Je me souviens de l'intense émotion qui m'a submergé lorsque j'ai réalisé, lors d'un des voyages exploratoires qui ont précédé la réalisation de Shoah, que Jan Karski était vivant. J'avais lu Histoire d'un État secret, publié en 1944 aux États-Unis, un livre dans lequel il racontait ses périlleuses missions postales entre la Résistance intérieure polonaise et le gouvernement polonais en exil à Londres, ses visites au ghetto de Varsovie, les demandes désespérées des dirigeants juifs de Pologne, les quelques heures de terreur qu'il avait passées, déguisé en garde ukrainien, dans un camp de « transit » longtemps inidentifiable et considéré à tort par lui comme le camp d'extermination de Belzec.
Vivant, Karski aurait été un témoin clé pour le film que je réalisais. Mais dès le début de mon travail, j'ai été tellement hanté par l'immensité et la réalité des destructions que je me suis convaincu intérieurement que tous – les victimes, les témoins, les tortionnaires eux-mêmes – avaient péri. Ce furent des années de folie : ce qu’on appelait alors la Shoah était une table rase, et chaque fois que je découvrais une personne vivante, c’était pour moi une exhumation bouleversante, comme lorsque des archéologues découvrent un chef-d’œuvre rare après de longs mois de fouilles obscures et patientes.

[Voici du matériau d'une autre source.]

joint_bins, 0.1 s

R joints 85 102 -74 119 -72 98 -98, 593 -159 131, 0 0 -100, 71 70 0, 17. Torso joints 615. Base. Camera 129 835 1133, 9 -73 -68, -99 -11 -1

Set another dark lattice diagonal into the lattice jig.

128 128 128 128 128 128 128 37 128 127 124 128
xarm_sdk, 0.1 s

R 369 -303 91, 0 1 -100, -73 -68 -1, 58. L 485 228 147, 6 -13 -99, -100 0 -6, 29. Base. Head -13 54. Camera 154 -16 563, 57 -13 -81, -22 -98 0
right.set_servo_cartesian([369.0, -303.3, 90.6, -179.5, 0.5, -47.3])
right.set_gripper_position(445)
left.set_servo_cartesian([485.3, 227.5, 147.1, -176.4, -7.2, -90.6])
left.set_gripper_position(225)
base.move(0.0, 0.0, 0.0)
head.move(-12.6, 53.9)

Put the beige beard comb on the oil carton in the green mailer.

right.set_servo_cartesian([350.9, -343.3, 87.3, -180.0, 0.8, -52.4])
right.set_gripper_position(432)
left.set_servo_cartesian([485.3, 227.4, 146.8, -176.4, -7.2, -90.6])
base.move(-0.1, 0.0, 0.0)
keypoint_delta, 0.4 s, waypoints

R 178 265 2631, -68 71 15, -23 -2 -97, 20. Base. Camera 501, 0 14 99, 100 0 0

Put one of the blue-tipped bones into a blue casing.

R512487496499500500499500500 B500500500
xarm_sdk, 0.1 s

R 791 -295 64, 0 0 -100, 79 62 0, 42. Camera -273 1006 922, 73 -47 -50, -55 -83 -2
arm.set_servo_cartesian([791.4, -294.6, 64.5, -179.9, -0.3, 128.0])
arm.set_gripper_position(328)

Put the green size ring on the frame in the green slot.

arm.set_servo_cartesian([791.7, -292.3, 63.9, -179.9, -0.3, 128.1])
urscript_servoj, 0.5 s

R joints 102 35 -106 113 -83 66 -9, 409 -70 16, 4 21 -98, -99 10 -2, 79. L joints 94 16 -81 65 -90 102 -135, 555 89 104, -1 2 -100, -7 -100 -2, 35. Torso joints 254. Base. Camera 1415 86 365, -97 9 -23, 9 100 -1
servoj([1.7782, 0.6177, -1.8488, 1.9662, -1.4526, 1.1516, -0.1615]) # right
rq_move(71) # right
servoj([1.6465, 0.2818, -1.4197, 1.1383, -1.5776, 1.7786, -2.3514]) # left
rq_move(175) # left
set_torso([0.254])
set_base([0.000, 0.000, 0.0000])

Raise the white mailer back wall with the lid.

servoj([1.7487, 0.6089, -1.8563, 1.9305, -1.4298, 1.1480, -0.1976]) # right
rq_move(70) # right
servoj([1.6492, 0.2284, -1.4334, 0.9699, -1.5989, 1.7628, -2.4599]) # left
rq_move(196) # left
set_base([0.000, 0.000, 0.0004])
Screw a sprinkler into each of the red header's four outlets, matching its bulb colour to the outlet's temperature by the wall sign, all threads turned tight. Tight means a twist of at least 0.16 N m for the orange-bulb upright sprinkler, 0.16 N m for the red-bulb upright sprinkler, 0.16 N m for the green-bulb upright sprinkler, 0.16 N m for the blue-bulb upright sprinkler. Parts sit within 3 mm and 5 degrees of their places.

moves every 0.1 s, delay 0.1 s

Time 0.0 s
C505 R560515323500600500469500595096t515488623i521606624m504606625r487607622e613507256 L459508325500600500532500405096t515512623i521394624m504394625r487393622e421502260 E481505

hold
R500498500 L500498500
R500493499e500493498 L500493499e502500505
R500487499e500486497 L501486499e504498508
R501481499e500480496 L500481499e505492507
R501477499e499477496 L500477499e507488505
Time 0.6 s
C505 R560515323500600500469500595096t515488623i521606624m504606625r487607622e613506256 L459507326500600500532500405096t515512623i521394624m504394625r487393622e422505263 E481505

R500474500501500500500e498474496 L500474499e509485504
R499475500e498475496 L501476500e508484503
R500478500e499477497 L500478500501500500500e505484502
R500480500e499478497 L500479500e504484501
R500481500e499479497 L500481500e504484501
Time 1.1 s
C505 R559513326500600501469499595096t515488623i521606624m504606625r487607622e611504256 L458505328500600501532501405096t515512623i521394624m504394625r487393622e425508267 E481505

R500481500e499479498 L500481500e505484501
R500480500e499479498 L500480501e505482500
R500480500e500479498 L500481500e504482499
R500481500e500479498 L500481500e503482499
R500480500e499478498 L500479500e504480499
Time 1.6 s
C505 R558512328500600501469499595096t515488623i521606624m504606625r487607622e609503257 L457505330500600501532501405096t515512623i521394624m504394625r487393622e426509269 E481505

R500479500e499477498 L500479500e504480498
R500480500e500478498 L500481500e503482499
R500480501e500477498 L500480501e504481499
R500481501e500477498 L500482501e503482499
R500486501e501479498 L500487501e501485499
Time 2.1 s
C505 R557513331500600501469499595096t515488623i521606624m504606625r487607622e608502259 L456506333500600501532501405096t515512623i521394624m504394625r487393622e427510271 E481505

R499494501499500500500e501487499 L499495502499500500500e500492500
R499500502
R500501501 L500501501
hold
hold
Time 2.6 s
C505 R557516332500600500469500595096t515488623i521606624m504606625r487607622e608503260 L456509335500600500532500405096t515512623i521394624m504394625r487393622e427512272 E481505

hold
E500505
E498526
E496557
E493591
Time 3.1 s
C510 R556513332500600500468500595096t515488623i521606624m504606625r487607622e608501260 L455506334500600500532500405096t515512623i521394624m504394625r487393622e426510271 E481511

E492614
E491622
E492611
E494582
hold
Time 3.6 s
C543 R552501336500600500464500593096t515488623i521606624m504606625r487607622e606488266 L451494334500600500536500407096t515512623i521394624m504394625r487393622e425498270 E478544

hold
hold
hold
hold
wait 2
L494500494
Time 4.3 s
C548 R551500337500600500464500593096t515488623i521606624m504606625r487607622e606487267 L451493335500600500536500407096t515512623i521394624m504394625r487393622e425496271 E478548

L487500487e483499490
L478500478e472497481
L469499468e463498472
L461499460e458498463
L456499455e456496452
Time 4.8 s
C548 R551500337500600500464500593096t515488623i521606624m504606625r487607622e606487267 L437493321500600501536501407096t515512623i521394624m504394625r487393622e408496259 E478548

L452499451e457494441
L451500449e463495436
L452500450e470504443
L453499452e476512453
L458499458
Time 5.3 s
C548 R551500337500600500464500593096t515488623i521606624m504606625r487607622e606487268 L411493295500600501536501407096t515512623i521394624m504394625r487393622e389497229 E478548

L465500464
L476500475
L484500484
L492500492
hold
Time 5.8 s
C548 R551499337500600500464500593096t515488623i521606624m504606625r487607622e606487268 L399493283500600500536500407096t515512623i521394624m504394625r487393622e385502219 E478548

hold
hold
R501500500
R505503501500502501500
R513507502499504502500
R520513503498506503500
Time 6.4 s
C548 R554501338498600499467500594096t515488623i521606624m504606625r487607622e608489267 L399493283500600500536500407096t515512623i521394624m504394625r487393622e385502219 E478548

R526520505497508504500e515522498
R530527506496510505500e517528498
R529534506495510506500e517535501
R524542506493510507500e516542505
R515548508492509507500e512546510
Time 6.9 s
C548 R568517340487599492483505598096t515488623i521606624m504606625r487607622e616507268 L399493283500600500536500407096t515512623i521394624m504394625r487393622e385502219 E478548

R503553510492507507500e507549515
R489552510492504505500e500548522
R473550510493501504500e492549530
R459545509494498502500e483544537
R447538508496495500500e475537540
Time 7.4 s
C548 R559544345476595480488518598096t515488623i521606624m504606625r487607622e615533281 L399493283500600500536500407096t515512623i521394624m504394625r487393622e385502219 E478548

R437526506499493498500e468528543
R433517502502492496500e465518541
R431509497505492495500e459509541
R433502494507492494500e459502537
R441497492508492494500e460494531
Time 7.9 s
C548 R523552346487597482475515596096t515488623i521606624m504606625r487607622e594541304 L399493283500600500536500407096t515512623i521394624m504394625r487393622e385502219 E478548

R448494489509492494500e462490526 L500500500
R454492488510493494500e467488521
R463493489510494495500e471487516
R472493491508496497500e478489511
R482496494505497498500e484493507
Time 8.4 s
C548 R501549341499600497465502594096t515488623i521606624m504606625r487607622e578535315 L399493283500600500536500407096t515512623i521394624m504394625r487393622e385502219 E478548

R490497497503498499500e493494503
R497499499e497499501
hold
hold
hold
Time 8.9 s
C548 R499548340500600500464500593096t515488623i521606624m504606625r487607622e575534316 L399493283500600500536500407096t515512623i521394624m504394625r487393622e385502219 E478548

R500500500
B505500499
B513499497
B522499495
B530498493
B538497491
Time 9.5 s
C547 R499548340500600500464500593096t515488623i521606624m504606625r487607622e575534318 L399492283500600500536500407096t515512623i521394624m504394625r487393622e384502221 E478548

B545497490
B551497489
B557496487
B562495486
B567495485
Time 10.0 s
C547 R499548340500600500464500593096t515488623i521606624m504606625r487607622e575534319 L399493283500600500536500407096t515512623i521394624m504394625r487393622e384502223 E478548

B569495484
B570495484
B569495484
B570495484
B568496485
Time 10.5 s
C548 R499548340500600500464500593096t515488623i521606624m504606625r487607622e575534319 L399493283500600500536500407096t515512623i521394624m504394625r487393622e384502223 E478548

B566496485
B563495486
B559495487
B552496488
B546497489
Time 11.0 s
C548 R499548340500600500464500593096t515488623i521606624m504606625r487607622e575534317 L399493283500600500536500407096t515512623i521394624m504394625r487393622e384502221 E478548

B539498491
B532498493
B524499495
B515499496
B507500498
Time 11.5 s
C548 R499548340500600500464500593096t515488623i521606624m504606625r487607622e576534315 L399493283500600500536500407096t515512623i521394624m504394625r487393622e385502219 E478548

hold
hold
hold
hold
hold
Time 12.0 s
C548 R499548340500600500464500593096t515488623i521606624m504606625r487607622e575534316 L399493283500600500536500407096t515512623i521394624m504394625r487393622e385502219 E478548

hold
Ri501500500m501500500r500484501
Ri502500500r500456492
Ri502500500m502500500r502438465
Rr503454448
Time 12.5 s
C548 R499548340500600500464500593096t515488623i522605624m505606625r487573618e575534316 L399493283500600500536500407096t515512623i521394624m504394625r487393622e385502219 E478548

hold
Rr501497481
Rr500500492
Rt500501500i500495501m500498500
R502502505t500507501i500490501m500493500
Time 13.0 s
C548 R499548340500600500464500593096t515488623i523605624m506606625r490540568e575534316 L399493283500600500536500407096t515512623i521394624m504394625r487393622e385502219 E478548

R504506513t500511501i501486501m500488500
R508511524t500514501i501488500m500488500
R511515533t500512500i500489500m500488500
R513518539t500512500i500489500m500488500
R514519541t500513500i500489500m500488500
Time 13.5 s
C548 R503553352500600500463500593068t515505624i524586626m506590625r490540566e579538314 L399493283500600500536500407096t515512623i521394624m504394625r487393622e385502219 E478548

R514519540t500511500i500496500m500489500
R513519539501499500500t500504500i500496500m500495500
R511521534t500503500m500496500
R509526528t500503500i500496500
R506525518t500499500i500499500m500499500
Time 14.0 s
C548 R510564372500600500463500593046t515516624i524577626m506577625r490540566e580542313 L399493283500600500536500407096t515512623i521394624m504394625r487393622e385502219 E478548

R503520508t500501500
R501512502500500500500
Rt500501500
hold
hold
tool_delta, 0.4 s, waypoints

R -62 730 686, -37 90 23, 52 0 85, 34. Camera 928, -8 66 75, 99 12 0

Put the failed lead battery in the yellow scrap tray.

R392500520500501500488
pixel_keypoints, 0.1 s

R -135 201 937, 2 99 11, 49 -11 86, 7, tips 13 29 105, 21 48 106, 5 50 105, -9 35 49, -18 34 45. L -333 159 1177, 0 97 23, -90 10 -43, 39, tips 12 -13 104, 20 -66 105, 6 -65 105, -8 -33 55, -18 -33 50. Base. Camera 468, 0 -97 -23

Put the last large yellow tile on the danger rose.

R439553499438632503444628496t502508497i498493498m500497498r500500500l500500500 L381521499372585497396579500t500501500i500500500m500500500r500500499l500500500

C’est ainsi que Karski a vécu ; l’émotion était redoublée lorsque je l’ai vu, puis lorsque j’ai commencé à tourner avec lui. La guerre terminée, Karski avait disparu de la scène publique et, pendant des décennies, un voile de silence a étouffé la Shoah, la laissant entre les mains exclusives de spécialistes. Quarante ans plus tard, en 1985, la sortie de mon film Shoah a ressuscité Karski pour chacun de nous, le plaçant dans l’histoire et dans l’esprit objectif.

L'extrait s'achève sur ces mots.